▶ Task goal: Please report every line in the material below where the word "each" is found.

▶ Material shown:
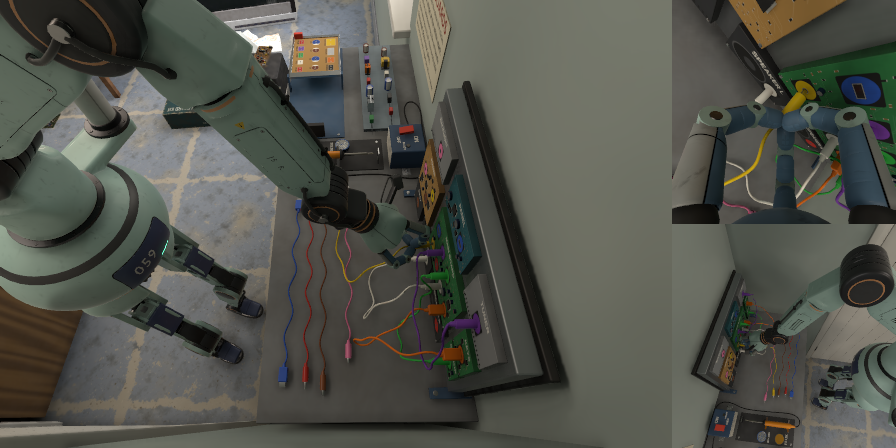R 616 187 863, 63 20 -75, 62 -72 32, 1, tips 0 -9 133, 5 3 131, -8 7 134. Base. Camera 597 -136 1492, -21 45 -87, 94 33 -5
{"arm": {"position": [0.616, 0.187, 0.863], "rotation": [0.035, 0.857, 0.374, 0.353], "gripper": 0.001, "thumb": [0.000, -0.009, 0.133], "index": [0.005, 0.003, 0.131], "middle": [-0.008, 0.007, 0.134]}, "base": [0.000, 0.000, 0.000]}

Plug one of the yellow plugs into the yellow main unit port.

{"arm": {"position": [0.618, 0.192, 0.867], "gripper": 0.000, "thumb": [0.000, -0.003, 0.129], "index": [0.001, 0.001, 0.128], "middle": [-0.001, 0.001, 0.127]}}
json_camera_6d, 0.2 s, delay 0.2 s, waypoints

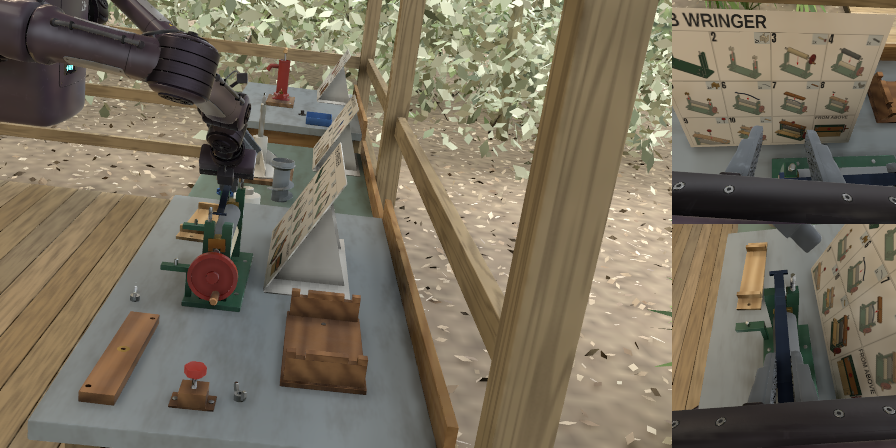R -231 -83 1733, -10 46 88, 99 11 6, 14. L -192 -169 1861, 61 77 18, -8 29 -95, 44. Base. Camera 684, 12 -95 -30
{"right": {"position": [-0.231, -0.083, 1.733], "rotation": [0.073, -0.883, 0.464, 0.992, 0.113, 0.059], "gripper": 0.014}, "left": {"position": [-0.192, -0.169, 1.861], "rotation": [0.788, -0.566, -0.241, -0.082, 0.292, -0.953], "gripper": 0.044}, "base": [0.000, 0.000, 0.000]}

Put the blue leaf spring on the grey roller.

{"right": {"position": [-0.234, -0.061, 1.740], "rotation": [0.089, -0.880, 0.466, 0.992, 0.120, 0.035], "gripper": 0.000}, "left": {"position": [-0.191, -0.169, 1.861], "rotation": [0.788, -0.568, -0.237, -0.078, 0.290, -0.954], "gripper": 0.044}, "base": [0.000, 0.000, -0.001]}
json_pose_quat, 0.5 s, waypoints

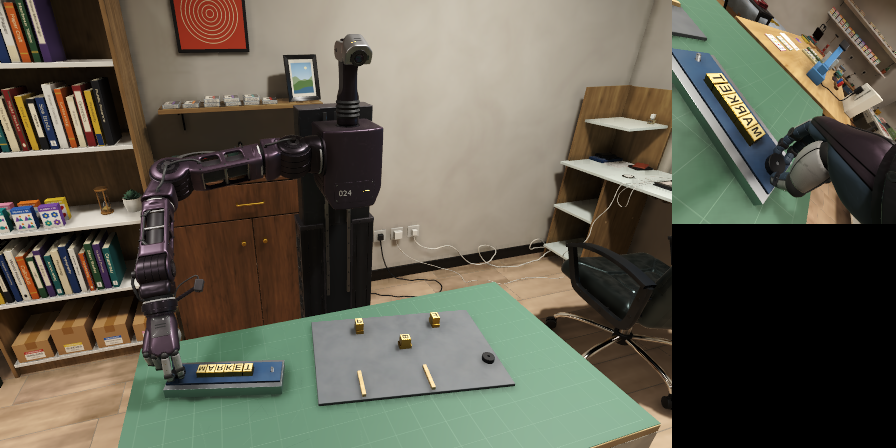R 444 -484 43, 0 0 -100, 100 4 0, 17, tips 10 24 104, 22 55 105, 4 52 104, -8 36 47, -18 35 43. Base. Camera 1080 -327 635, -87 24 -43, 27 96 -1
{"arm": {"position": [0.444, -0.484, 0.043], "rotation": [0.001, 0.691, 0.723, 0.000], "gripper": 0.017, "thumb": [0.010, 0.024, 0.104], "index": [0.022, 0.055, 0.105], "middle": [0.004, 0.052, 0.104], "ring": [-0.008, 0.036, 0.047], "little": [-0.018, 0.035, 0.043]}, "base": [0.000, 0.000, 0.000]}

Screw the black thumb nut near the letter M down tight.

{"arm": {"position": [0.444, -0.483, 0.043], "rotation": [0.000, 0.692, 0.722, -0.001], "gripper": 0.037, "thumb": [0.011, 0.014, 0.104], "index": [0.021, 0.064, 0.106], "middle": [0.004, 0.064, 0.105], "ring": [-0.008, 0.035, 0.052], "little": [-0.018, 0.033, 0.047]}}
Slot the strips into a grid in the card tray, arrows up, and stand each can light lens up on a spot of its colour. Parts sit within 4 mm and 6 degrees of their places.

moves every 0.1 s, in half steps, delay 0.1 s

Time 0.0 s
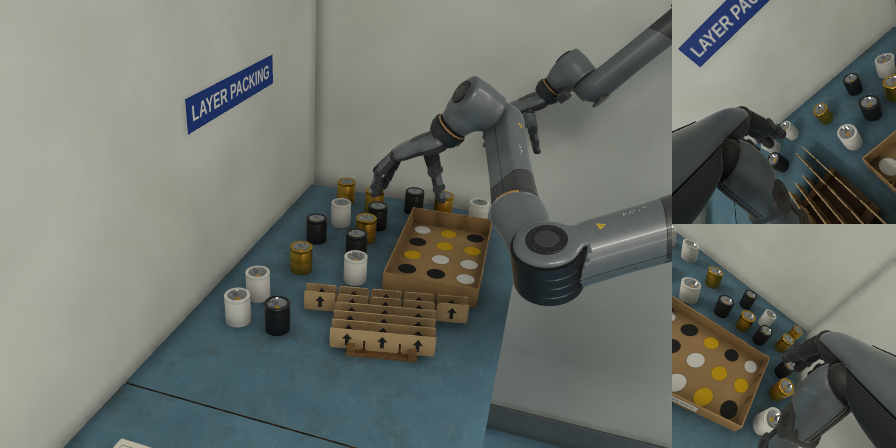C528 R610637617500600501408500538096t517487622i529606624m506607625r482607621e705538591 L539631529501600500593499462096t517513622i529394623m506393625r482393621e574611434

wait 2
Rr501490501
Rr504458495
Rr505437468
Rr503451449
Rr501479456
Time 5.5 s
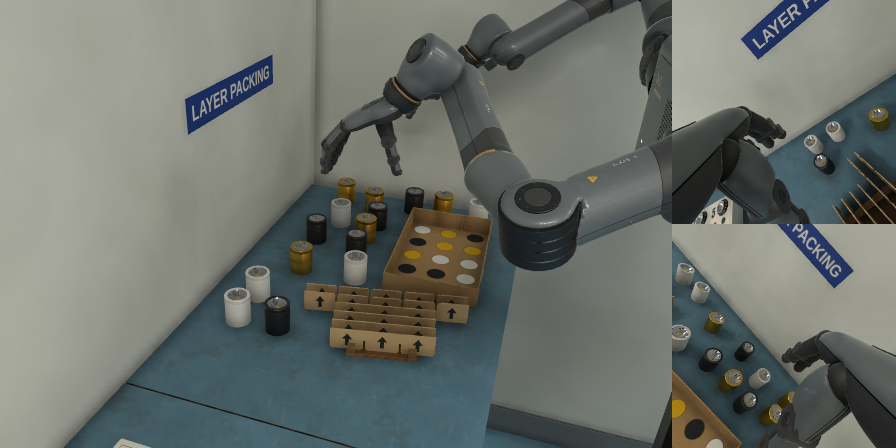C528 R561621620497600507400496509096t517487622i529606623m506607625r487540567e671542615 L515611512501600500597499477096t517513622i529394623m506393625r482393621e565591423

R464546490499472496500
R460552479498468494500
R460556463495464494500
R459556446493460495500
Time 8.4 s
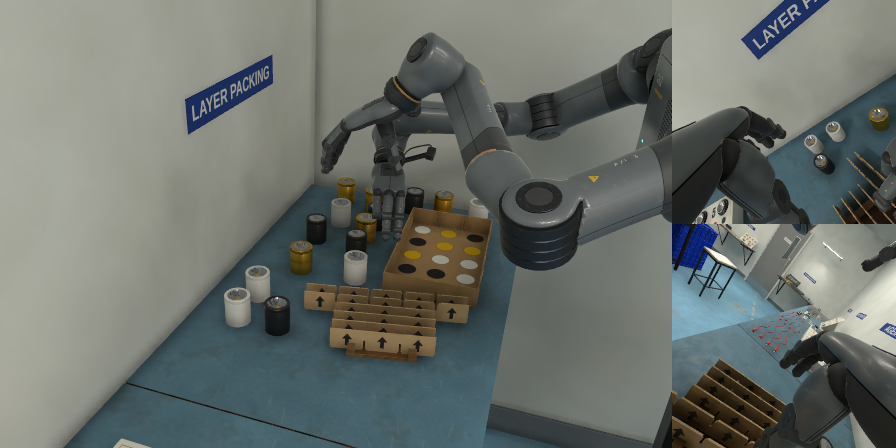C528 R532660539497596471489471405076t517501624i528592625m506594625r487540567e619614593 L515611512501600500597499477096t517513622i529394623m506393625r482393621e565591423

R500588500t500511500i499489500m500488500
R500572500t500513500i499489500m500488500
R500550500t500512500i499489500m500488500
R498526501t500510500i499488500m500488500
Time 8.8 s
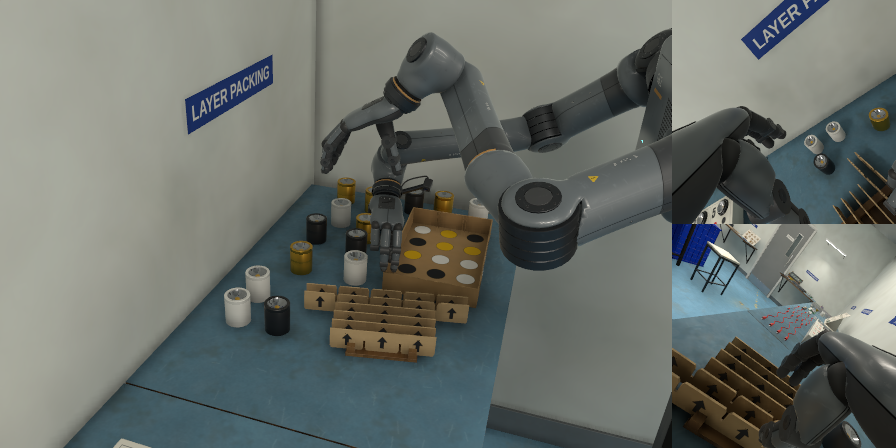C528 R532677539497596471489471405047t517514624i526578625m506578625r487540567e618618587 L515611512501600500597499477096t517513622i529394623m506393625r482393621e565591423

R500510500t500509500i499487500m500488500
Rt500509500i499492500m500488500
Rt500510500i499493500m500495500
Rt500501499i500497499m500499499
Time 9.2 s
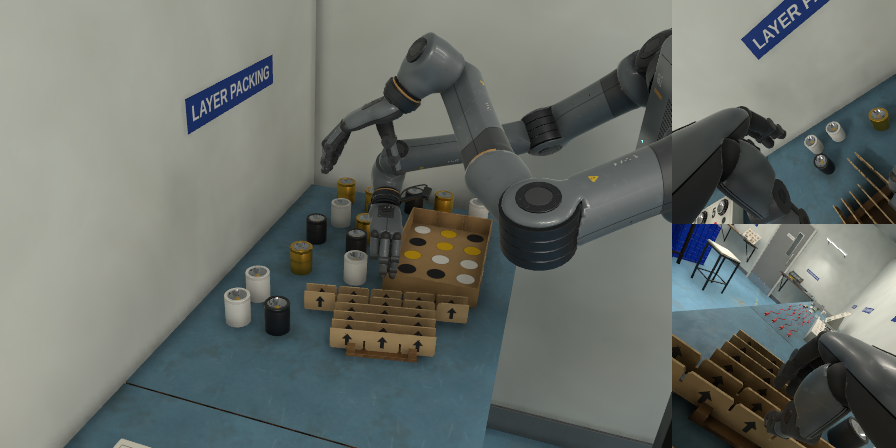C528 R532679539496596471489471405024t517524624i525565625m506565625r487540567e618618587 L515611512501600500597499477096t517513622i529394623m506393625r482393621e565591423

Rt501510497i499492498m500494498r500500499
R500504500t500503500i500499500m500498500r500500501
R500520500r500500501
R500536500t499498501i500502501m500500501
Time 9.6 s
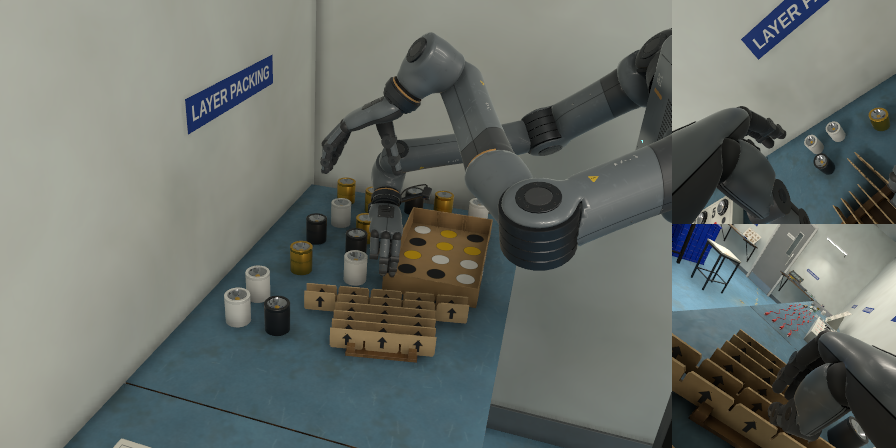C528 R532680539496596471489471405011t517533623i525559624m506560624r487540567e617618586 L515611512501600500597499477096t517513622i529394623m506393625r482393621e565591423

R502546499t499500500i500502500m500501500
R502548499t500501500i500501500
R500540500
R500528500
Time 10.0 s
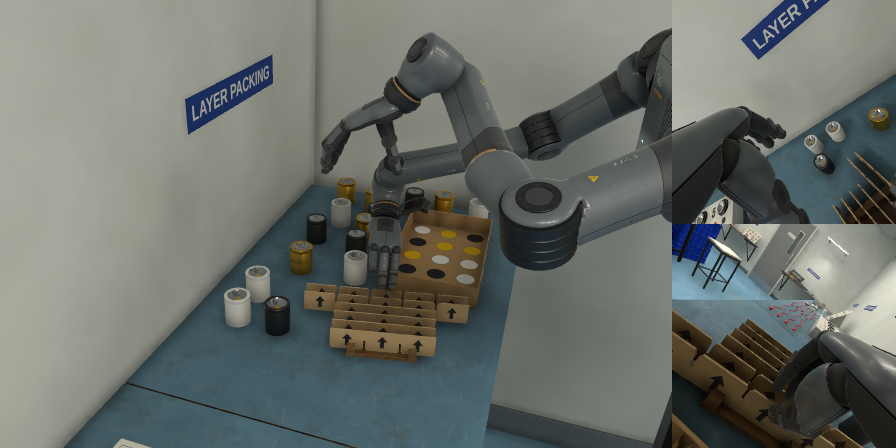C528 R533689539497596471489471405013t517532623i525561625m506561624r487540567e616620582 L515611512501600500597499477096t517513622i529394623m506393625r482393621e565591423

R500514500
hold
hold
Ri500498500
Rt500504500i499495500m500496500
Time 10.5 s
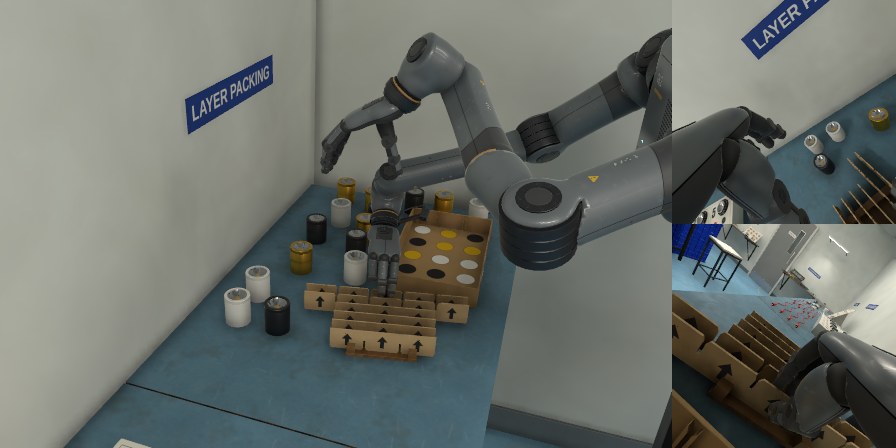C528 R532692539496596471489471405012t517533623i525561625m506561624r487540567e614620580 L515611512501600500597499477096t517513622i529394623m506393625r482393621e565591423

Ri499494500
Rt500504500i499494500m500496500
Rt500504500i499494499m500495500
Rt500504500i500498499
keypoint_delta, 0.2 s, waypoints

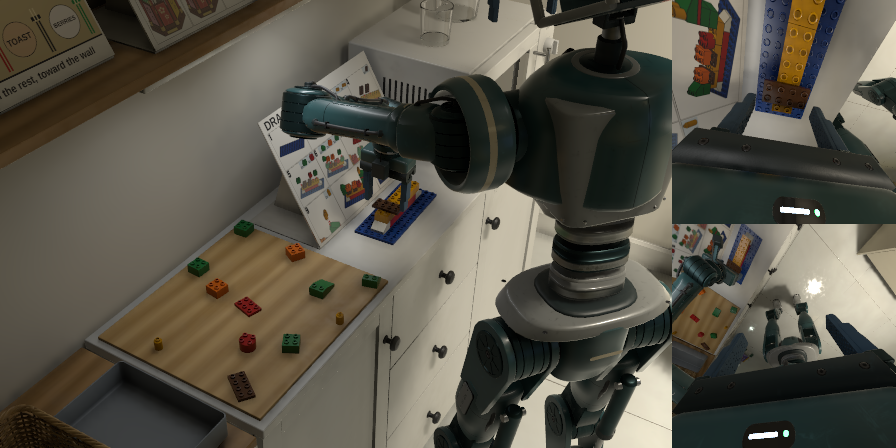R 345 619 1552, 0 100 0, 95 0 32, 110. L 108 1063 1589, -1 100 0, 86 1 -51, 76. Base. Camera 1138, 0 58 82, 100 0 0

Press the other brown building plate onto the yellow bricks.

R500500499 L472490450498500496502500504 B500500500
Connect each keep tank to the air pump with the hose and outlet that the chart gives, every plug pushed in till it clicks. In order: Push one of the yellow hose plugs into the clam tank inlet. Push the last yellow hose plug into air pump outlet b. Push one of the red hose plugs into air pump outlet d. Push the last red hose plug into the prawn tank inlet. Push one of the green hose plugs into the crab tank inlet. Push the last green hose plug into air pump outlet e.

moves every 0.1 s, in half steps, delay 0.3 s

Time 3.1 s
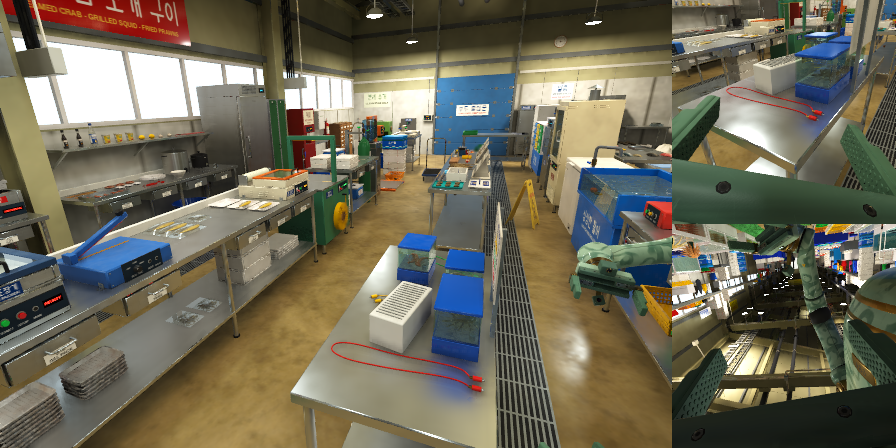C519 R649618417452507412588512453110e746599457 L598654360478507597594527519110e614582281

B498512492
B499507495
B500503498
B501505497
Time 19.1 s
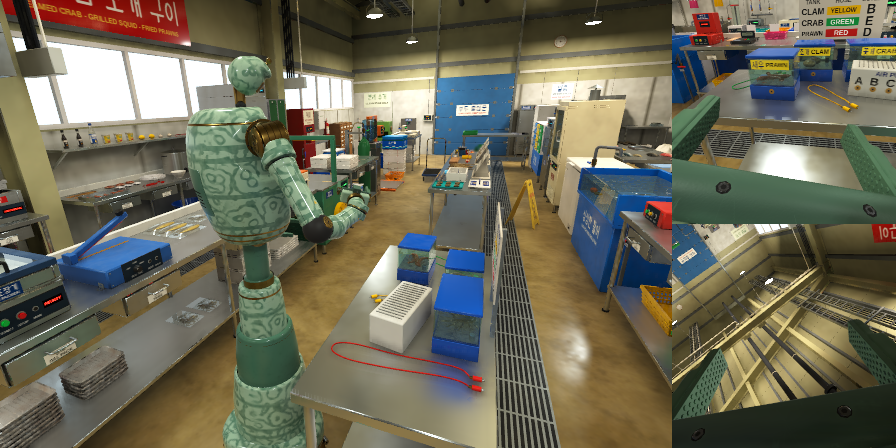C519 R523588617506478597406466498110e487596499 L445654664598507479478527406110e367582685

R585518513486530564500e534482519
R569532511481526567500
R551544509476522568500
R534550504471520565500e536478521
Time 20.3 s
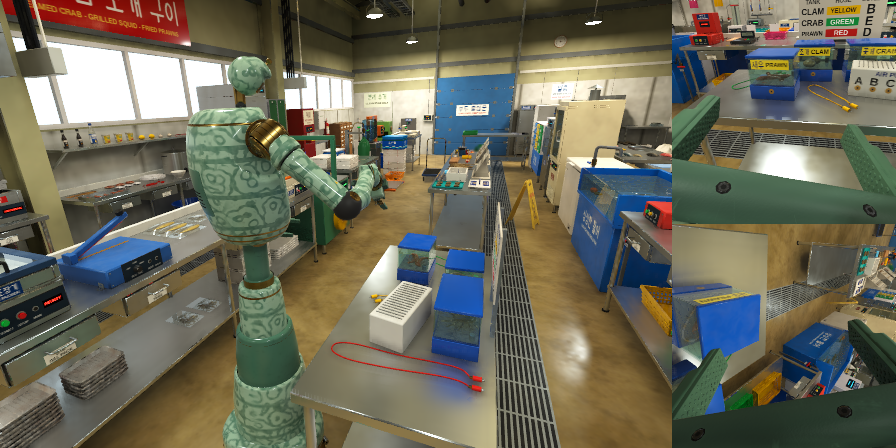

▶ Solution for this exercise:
Slot the strips into a grid in the card tray, arrows up, and stand each can light lens up on a spot of its colour. Parts sit within 4 mm and 6 degrees of their places.
Connect each keep tank to the air pump with the hose and outlet that the chart gives, every plug pushed in till it clicks. In order: Push one of the yellow hose plugs into the clam tank inlet. Push the last yellow hose plug into air pump outlet b. Push one of the red hose plugs into air pump outlet d. Push the last red hose plug into the prawn tank inlet. Push one of the green hose plugs into the crab tank inlet. Push the last green hose plug into air pump outlet e.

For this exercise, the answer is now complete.